Eğer olağan QE girişimleri başarısız olursa, merkezi bir banka, açık piyasa üzerinde hisse senetlerini aktif olarak satın alarak hisse senedi piyasalarını desteklemeye çalışmak için alışılmadık bir yol izleyebilir. Finansal krizin ardından yıllar boyunca, merkez bankaları aslında bir dereceye kadar hisse senedi piyasalarına girmişlerdir.
Merkez bankası ayrıca, kamuoyuna faiz oranlarını uzun süre düşük tutma niyetini de verebilir veya yatırımcı güvenini artıracak yeni bir QE turuna girer ve böylece geniş ekonomiye damgalayabilir. talebi teşvik etmek.
Her şey başarısız olursa, banka bir negatif faiz politikası (NIRP) tesis etmeye çalışabilir; böylece mevduat üzerinde faiz ödemek yerine, bir bankada para tutma ayrıcalığını ödemek zorunda kalacaklardır. Buradaki düşünce, insanlar parayı tutmak için cezalandırılmak yerine harcama ya da harcama yapmayı tercih edecekleri yönündedir. Bununla birlikte, bu tür bir politika, tasarruf sahiplerini cezalandirebileceği için çok tehlikeli olabilir. Faiz Oranlarını Anlama: Nominal, Gerçek ve Etkili .
Sonuç
Merkez bankaları, para arzı boyutunu ve büyüme oranını değiştirmek için para politikasını uygularlar (daha fazla bilgi için bkz. . Bu, genellikle faiz oranı hedeflemesi, banka zorunluluklarının belirlenmesi ve devlet iç borçlanma senetleri ile açık piyasa işlemlerine girilmesi yoluyla yapılır. Ciddi ekonomik kriz dönemlerinde, faiz oranları sıfıra yaklaşırken ve ticari bankalar likidite konusunda endişe duyduklarından bu araçlar sınırlı kalmaktadır.

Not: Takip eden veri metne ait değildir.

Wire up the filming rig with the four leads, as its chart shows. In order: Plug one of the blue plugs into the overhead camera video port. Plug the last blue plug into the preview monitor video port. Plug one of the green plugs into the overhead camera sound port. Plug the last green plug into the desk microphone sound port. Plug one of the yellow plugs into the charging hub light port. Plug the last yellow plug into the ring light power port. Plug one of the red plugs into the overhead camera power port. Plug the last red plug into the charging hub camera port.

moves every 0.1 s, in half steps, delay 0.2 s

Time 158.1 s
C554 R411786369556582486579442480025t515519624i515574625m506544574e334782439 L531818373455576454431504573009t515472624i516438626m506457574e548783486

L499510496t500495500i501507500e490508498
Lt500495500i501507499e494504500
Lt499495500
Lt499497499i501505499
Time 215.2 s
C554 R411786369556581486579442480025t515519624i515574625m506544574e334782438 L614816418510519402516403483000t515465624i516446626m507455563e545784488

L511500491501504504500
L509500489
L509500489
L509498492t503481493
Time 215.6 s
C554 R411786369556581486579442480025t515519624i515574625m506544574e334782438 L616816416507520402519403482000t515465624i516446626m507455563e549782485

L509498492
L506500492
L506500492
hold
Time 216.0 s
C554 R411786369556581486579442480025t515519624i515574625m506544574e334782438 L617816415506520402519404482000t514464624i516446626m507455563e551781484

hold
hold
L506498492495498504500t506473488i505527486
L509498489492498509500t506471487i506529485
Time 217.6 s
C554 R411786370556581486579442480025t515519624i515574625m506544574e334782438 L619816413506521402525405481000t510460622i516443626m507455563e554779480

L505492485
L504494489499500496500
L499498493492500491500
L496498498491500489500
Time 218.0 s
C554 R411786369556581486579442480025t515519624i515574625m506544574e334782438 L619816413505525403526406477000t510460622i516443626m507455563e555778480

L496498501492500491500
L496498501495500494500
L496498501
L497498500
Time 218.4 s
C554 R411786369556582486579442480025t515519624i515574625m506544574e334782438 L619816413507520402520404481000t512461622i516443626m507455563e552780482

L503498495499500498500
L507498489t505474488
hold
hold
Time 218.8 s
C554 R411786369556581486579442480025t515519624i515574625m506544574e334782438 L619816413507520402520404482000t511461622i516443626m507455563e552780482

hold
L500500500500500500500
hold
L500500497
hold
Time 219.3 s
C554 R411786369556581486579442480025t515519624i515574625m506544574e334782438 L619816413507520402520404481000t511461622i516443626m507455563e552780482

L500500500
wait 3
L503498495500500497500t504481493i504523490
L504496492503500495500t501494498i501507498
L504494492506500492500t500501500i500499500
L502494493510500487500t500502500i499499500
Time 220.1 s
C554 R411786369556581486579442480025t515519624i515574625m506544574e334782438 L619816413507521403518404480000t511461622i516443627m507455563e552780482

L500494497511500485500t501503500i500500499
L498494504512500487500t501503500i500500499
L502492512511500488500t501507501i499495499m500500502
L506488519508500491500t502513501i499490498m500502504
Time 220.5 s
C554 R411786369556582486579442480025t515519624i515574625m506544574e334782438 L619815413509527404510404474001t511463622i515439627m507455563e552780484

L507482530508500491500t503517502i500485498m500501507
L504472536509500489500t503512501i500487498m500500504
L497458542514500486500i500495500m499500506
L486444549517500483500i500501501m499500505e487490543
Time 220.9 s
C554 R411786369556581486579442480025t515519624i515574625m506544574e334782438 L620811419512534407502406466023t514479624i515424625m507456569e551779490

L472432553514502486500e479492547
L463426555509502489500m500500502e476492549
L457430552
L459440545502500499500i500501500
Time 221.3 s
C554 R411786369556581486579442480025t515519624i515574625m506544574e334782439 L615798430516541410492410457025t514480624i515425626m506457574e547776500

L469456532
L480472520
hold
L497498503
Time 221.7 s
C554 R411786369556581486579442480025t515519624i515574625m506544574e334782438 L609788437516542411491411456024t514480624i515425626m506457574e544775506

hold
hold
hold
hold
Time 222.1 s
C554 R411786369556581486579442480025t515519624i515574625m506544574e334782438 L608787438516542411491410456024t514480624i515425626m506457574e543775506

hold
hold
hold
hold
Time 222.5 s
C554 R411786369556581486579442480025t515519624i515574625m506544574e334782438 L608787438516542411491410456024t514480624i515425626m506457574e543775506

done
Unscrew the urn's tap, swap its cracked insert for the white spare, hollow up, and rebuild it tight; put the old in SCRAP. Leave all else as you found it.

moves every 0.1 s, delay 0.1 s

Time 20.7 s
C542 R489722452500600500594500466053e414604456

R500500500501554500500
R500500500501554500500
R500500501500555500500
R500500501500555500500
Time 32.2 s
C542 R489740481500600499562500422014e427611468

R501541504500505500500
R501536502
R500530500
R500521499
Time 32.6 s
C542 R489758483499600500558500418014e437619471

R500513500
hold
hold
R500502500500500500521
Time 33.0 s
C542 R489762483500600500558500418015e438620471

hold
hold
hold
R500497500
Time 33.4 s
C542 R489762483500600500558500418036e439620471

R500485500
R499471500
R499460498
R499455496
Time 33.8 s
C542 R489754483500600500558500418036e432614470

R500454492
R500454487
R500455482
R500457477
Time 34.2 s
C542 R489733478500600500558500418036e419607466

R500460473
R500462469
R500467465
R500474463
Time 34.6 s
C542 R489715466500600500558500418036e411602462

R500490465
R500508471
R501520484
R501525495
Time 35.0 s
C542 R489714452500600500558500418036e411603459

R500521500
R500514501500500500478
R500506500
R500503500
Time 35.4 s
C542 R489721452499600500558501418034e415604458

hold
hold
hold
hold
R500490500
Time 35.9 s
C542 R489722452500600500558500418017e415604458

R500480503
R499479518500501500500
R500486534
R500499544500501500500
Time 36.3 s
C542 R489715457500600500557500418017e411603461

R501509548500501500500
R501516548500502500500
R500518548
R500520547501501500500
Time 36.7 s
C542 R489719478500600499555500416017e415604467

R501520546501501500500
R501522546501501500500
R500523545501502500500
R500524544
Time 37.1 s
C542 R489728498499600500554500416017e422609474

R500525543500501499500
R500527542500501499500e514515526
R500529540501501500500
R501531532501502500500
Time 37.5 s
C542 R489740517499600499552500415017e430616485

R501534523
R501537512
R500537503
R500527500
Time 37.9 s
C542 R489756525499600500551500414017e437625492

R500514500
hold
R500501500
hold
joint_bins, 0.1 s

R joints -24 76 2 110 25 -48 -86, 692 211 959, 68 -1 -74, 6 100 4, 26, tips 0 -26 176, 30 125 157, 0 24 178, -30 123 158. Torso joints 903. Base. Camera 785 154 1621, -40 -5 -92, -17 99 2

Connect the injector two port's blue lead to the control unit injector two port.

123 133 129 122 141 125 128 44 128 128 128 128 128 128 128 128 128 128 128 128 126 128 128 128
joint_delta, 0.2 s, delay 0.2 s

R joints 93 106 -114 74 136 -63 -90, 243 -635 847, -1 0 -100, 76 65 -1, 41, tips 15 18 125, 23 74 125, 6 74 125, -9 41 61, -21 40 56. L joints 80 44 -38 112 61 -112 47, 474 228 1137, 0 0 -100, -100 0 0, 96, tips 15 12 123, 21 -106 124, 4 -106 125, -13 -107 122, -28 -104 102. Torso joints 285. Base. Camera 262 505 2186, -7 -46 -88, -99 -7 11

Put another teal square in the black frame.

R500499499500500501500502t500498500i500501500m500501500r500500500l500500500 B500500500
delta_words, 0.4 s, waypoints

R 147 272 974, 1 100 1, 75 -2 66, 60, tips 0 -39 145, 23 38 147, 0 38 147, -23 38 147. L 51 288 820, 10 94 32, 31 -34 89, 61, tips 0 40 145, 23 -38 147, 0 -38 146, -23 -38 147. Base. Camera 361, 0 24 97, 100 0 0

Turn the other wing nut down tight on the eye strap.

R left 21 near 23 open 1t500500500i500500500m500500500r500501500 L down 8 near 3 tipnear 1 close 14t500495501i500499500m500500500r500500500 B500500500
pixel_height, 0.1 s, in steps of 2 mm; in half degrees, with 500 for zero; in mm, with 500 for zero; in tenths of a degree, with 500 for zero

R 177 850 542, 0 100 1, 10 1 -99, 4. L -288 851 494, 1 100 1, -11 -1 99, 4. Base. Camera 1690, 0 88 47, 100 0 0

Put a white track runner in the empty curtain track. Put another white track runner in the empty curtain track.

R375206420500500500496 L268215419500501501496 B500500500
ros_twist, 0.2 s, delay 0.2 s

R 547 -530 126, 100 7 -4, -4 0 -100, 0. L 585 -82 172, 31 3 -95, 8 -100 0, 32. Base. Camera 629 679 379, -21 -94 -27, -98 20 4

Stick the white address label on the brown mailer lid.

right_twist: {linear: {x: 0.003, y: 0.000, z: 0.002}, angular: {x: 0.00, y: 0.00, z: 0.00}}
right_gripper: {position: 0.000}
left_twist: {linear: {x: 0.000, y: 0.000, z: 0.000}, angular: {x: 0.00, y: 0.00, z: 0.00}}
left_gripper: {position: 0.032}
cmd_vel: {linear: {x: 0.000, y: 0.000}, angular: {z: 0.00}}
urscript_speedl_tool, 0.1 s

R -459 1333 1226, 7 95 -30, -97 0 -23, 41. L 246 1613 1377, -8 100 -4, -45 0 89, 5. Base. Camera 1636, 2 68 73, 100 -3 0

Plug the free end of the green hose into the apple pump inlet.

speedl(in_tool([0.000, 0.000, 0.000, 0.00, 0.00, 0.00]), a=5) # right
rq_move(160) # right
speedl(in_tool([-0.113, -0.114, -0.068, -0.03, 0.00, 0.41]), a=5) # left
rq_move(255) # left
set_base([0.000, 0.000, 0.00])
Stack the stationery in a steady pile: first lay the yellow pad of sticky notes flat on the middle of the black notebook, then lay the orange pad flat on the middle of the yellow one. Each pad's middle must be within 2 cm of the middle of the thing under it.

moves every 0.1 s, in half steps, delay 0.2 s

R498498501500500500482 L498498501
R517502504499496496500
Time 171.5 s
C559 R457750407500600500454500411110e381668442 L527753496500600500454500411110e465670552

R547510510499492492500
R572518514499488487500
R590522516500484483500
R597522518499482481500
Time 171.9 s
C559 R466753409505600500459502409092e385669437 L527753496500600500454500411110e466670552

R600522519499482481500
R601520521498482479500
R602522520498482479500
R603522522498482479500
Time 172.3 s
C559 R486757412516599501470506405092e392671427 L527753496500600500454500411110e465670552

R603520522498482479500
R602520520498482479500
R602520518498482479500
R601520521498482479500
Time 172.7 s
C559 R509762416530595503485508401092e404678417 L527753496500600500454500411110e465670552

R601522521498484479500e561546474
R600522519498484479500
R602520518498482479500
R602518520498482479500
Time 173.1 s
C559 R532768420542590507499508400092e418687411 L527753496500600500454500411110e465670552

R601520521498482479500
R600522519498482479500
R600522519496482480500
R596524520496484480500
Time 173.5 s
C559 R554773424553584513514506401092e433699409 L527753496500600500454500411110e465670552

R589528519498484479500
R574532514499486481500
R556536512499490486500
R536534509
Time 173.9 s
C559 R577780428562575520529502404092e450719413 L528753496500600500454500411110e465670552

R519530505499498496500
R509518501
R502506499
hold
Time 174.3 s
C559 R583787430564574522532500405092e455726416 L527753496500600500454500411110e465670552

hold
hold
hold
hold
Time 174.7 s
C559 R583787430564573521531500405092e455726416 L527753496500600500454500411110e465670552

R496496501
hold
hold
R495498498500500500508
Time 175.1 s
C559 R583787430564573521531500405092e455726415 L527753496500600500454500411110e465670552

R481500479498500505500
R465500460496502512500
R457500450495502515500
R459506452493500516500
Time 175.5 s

Devlet tahvilleri dışındaki araçlarla (ipotek destekli menkul kıymetler gibi) açık piyasa işlemlerinde bulunmak, bu durumlarda yardımcı olabilir. Buna niceliksel kolaylşma denir. QE yetersiz kaldığı zaman, banka diğer pazarlara girebilir ve uzun bir süre genişletici bir politika yapacaklarını veya olumsuz bir nominal faiz oranını uygulamaya başvuracaklarını piyasaya sunabilir.